He touched the string of beads about his neck, finding the rounded curls of rose petals shaped into a rosary that gave off a faint hint of summer no matter where and when he was. People passing by the almost-not-child remarked to themselves of the ethereal seraph surrounded by the mundane trappings of life...the greying dust that fell upon the ground from god's ashes as he slowly died from lack of faith...the clouds that coloured the landscape with an ice paintbrush...and the drab shrouds of Time barely touched by the sacrificed faces of the people that trod the earth. Long shanks of blond hair, wispy and feathered against his face as if it were angel's wings cupping a child's mouth, covered the spray of light freckles fading into nothingness on his paling skin. The sun had become a faint memory...a torch of light that was avoided in exchange for the night that fed him sustenance with its people and the leftovers of society's fashions.

His thin shoulders, clad in a dark turquoise velvet coat three sizes too large, perfumed him with the air of a Byron or Shelley sitting amid the rabble of the gutter...a lord's child fallen on hard times and eking a living on the coppers that he broached from others' pockets. Streams of beads fell from around his neck, a waterfall of colour that shimmered with the promise of innocence that belied the seductive lilt of his mouth as he made eye contact with those that walked near him. Smiling brought an ivory light to his face, a golden promise culled from nightmares and the comfort of sour cheap wine in the middle of the night warmed sweet from his mouth.

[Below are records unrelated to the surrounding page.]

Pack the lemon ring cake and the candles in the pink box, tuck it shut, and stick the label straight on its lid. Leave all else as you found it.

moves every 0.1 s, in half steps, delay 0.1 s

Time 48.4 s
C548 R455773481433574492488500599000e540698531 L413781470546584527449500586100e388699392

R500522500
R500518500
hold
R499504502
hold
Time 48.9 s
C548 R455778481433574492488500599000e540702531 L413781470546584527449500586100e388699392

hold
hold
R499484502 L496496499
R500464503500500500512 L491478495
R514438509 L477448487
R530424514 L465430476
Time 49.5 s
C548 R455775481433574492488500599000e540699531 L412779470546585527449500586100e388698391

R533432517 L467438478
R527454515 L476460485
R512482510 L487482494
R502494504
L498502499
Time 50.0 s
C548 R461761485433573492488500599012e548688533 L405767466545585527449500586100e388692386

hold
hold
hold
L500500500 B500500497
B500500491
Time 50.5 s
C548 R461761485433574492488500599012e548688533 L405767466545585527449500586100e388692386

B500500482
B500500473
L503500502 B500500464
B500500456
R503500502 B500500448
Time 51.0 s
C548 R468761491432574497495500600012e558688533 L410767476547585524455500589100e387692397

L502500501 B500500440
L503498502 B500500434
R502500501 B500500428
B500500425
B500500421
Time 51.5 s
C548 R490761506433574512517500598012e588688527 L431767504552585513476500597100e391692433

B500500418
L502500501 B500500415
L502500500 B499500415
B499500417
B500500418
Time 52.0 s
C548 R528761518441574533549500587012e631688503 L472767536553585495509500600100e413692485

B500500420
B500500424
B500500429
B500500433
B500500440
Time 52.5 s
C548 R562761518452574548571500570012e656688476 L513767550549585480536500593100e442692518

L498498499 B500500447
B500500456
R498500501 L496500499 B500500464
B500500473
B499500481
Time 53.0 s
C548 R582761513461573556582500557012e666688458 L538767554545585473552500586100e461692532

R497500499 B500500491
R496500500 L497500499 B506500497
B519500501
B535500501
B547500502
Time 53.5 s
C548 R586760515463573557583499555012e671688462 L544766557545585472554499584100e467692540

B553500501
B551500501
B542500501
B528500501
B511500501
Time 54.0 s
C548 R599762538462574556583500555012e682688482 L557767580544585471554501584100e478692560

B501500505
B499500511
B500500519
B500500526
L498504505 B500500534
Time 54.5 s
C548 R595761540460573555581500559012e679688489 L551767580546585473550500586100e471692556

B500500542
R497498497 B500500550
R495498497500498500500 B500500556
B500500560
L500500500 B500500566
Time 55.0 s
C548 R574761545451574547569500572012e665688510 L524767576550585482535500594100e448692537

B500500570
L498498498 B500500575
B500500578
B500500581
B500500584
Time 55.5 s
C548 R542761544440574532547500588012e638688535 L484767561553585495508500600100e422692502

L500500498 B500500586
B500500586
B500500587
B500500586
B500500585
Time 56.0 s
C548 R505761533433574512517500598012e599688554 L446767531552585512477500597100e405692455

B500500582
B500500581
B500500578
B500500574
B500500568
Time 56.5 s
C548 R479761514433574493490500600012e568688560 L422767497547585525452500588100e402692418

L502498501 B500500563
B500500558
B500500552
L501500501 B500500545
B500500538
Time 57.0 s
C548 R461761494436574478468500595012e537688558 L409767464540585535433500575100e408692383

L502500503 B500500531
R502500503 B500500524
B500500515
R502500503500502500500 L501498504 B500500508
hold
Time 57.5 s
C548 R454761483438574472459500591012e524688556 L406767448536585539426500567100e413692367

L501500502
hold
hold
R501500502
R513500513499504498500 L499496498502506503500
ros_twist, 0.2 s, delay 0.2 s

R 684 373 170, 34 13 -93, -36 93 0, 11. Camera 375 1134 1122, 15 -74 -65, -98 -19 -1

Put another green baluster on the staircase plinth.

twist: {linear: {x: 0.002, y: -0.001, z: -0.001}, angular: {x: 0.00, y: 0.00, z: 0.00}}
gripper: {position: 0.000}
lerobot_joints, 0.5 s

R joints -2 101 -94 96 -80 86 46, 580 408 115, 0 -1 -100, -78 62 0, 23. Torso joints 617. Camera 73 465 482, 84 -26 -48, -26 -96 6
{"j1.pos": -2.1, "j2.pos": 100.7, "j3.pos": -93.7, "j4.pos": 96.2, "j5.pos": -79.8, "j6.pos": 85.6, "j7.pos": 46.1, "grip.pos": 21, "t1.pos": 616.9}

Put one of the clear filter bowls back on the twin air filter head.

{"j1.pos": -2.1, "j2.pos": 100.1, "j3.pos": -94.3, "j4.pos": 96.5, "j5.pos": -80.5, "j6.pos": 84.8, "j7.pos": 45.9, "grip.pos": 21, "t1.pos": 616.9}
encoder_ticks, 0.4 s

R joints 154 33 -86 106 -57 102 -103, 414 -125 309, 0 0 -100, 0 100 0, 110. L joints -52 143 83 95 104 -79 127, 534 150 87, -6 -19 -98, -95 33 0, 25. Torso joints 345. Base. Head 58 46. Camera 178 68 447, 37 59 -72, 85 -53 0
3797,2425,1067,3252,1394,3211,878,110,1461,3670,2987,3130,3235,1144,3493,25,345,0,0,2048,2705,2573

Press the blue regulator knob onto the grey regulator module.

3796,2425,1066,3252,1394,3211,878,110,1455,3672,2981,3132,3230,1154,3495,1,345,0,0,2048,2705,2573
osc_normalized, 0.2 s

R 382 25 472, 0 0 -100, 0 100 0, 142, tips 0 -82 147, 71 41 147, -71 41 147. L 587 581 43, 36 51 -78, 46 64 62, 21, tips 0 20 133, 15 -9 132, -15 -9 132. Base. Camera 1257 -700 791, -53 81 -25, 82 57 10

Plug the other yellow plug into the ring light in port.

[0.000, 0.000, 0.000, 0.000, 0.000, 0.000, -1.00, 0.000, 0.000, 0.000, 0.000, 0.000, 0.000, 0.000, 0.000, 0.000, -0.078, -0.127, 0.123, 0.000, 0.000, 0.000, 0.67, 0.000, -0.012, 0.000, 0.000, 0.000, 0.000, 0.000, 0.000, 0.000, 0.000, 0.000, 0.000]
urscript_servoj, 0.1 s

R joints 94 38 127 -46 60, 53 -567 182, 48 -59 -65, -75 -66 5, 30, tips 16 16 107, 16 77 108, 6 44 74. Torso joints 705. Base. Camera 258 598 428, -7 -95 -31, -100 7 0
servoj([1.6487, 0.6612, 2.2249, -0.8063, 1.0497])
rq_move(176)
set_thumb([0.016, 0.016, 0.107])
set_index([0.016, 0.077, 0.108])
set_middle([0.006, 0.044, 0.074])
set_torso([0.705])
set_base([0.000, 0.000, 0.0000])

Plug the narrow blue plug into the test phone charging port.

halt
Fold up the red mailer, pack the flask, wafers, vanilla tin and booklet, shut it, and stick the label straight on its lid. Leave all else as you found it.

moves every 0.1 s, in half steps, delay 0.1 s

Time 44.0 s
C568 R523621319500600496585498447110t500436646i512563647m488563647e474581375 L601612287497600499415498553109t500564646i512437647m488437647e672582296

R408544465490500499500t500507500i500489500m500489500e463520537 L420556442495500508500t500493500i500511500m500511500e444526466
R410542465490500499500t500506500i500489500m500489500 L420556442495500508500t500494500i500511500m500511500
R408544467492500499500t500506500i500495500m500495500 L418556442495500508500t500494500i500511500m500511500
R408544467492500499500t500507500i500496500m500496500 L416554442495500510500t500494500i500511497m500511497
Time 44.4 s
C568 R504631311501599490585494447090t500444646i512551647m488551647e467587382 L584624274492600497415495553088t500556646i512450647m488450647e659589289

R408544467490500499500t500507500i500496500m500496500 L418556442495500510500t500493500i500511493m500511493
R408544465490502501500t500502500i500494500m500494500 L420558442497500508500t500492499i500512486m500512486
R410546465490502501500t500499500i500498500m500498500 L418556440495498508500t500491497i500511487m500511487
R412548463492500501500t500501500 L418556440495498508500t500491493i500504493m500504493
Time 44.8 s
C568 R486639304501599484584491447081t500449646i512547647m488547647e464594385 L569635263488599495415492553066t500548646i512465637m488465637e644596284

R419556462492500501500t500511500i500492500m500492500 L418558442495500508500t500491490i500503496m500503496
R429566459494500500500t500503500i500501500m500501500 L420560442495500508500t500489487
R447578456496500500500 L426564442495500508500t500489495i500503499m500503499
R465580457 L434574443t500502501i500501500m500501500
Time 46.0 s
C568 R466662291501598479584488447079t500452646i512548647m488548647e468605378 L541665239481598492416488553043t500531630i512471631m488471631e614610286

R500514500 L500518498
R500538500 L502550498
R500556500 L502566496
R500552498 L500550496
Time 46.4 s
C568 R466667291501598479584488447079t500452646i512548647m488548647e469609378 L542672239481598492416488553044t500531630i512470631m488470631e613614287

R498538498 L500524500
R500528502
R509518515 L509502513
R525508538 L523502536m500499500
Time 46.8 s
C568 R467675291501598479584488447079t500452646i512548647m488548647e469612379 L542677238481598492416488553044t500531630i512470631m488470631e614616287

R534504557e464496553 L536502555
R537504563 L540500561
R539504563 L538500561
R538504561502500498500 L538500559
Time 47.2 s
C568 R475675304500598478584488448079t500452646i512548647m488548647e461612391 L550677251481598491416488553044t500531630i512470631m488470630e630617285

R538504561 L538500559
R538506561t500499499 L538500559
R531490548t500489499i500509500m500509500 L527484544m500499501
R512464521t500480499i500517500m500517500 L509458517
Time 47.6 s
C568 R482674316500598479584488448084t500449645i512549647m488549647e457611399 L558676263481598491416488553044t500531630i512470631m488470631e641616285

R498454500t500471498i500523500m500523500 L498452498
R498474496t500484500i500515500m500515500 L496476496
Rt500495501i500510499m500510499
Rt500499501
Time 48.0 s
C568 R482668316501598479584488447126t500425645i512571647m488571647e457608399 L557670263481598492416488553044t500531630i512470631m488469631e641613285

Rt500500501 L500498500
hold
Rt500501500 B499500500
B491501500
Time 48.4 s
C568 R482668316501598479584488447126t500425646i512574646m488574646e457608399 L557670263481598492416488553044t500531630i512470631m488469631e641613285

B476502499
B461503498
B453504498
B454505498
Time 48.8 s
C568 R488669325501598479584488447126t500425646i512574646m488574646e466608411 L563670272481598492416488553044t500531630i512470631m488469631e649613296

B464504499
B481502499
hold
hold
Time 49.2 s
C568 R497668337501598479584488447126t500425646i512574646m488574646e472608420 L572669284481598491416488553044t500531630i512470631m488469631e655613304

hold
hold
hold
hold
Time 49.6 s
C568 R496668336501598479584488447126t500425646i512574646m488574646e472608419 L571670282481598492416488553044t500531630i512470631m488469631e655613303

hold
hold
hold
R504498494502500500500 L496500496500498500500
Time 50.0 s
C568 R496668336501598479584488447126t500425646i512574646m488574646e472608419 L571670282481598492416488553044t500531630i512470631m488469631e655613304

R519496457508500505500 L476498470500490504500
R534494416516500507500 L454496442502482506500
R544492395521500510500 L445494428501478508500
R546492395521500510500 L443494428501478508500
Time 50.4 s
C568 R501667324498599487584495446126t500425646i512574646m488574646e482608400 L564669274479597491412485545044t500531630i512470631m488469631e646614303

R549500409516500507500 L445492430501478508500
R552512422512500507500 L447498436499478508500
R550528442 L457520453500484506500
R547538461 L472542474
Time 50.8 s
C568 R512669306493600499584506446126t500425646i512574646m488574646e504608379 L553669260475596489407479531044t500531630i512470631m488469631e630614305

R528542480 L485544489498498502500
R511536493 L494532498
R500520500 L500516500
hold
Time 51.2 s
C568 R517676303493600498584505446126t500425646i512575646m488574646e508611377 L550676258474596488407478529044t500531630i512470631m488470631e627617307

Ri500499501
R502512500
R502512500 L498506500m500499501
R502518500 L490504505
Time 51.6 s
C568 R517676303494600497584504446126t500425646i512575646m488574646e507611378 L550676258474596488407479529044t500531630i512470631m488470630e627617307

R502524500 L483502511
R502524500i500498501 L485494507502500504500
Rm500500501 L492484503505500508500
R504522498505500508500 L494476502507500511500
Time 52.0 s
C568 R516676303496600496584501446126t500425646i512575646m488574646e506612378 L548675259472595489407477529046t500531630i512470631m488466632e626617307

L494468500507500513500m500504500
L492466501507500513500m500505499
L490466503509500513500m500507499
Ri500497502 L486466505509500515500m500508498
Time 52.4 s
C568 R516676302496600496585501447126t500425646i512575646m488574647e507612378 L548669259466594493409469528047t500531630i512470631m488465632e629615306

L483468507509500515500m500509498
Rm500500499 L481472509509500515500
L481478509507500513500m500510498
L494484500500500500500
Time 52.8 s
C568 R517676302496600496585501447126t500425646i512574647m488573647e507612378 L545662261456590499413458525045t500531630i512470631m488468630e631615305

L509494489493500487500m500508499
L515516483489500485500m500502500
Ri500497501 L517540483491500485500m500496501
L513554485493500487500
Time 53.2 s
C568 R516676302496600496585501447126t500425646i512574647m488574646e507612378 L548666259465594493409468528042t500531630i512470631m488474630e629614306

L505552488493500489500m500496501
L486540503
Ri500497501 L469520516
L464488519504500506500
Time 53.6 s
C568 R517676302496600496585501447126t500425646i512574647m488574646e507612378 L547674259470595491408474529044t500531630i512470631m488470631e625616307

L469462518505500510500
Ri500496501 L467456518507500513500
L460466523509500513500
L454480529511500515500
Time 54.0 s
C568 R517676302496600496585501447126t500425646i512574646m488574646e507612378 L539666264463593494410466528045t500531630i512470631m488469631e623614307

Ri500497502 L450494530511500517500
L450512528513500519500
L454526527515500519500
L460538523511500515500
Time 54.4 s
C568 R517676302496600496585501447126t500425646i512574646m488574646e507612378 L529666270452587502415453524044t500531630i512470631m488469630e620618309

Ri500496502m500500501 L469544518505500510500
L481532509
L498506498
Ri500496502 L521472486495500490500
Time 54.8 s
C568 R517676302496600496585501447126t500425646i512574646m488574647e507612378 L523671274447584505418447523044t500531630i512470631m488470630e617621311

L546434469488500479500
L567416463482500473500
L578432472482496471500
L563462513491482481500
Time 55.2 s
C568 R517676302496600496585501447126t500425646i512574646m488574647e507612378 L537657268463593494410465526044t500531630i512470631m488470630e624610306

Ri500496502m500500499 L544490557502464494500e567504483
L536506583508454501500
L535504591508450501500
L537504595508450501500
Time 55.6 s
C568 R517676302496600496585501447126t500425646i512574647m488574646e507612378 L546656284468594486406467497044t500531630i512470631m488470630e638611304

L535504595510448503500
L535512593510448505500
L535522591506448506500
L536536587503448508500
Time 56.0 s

The woman working the counter that evening caught his eye, and Devon strained to recall her name, her strawberry blonde hair a vibrant memory from somewhere before...the faint memory of a party held in quiet abandon near a beach house they had all broken into one summer solstice. Lucie had come to him then, seeking out the warmth of his sweater and the touch of his hands over her shoulders...a small reputation of a lengthy touch and gentle muscle relaxation sometimes giving way to an offer of a bed or the promise of breakfast in the morning.

His stomach ached in hollow from hunger pangs...murmuring to coax a beignet or perhaps even juice from the older woman in dreads. Lucie smiled at him knowingly and, with a simple nod of her head, slid a bowl-sized mocha cup over to the radiant wanton edging away from the crowd. His lean hand reached forward and cupped the enormous offering, almost burying his palm with its warmth. Shifting it to his other hand, Devon mouthed a thank-you over the rampaging noise of the band, and his dark-flecked grey eyes widened in surprise as a pastrami sandwich followed the mocha, the bread festooned with chunks of jalapeņo slices and jack cheese. The mouth she craved, moistened with the tip of his tongue, drew back in another smile, the second of the evening from the ghost child that hovered near her clients. Carrying his spoils, he dipped into the crowd to seek out a semi-quiet corner to savour his food. Lucie turned at the disapproving tsk of the other woman working behind the counter with her, the soft lights glaring off her almost-shorn head and fierce scowl.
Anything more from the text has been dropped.